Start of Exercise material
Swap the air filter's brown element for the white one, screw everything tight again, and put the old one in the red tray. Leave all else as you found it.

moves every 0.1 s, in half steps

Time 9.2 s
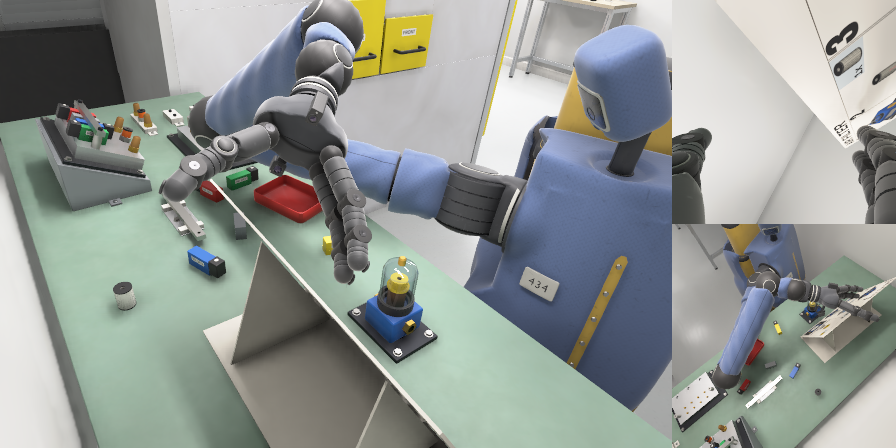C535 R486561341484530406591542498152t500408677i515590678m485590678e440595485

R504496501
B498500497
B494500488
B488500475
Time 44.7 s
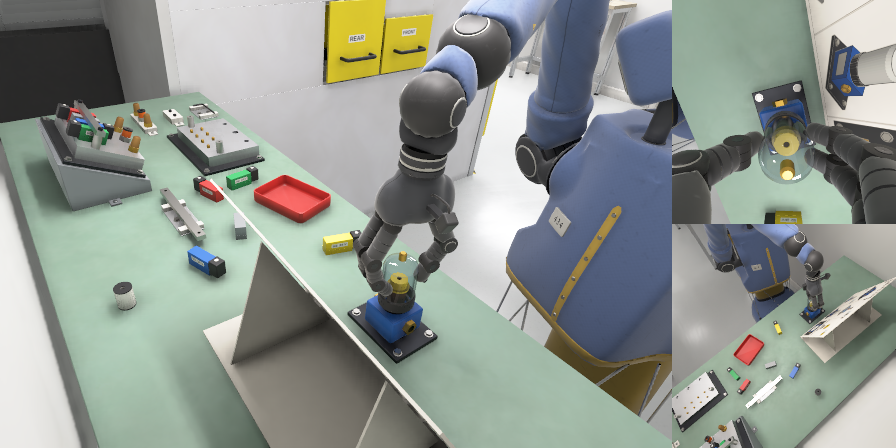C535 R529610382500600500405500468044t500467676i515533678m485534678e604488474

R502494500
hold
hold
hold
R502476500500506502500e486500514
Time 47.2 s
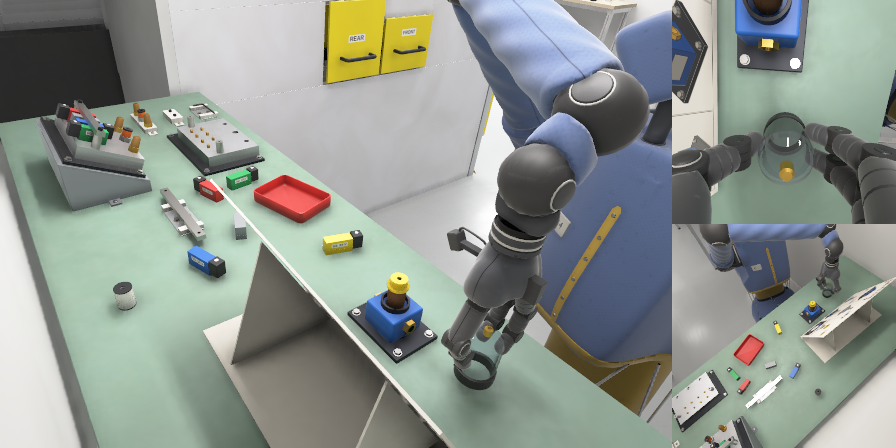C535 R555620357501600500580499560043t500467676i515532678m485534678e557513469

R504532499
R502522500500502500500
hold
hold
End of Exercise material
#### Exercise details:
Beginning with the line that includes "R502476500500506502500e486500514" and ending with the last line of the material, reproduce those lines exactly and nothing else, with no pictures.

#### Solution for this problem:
R502476500500506502500e486500514
Time 47.2 s
C535 R555620357501600500580499560043t500467676i515532678m485534678e557513469

R504532499
R502522500500502500500
hold
hold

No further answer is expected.